As can be seen in Table 4, with the expected payback period unchanged, a 6% reduction in annual utilization of hours leads to an 8%–12% increase in PPA prices. Moreover, the longer the payback period, the larger the influence of annual utilization hours on the agreement price. Therefore, the annual utilization hours, the enterprise’s investment payback period, and PPA prices are all closely associated. The PPA price of new energy power plants in different regions should be reasonably designed according to the variation in annual utilization hours due to regional solar resources.
Correlation Analysis 4: Discount Rate, Payback Period, and PPA Price
The discount rate, which reflects the cash flow of enterprises, is a key factor affecting the survival of enterprises. Assuming that the discount rate ranges from 5.5% to 10.5%, a correlation analysis was performed.
As shown in Table 5, the impact of the discount rate on the enterprise’s income is larger than its influence on the cost to the renewable energy companies.

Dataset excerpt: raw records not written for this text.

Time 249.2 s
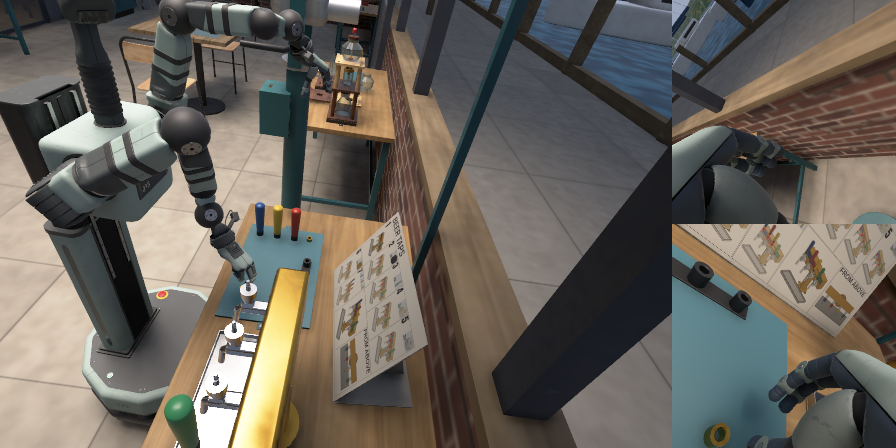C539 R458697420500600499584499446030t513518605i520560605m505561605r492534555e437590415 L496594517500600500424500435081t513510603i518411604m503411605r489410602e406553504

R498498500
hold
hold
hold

It is possible that the greatest proportion of the total cost takes the form of an initial one-time investment, which is less affected by the discount rate. However the renewable energy enterprise’s annual income remains stable, so it is more vulnerable to the effects of the discount rate. In addition, a 0.5% increase in the discount rate led to a 4% and 12% growth in the PPA price, respectively, when the payback period was expected to be 9 and 25 years. It can be concluded that the longer the payback period, the greater the influence of discount rate on the agreement price. Therefore, the enterprise should recover as much as possible in the early stage of the project, as the discount rate will bring greater financial pressure over time.
Correlation Analysis 5: Proportion of PPA Power, Payback Period, and PPA Price
China’s renewable energy enterprises are still at the initial stages of signing the PPA. Choosing a proper proportion from the total power generation output to be signed in PPAs is a significant issue. Different proportions of contracted volume to companies’ total output were analyzed, assuming that electricity volume not covered in the PPA is purchased by state-owned grid companies at 350 CNY/MWh.
The results are shown in Table 6. When the price of the PPA is higher than the state-guaranteed purchase price, the larger the proportion of electricity output signed in the PPA, the shorter the payback period. Therefore, if power generation enterprises predict that the market electricity price will fall below the potential price agreed in the PPA, they should allocate a large proportion of electricity volume to be signed in the agreement, so as to protect their revenue. Conversely, if power companies expect market prices to rise, they should allocate more of their electricity generation to the real-time market to obtain higher yields.
Based on these correlation analyses, we suggest that renewable energy enterprises should inquire about the minimum contract price in the above forms when the investment cost is known and the investment payback period is fixed. They can also judge whether the project is economically feasible through the above analysis of the discounted rate, the proportion of PPA electricity, and other factors.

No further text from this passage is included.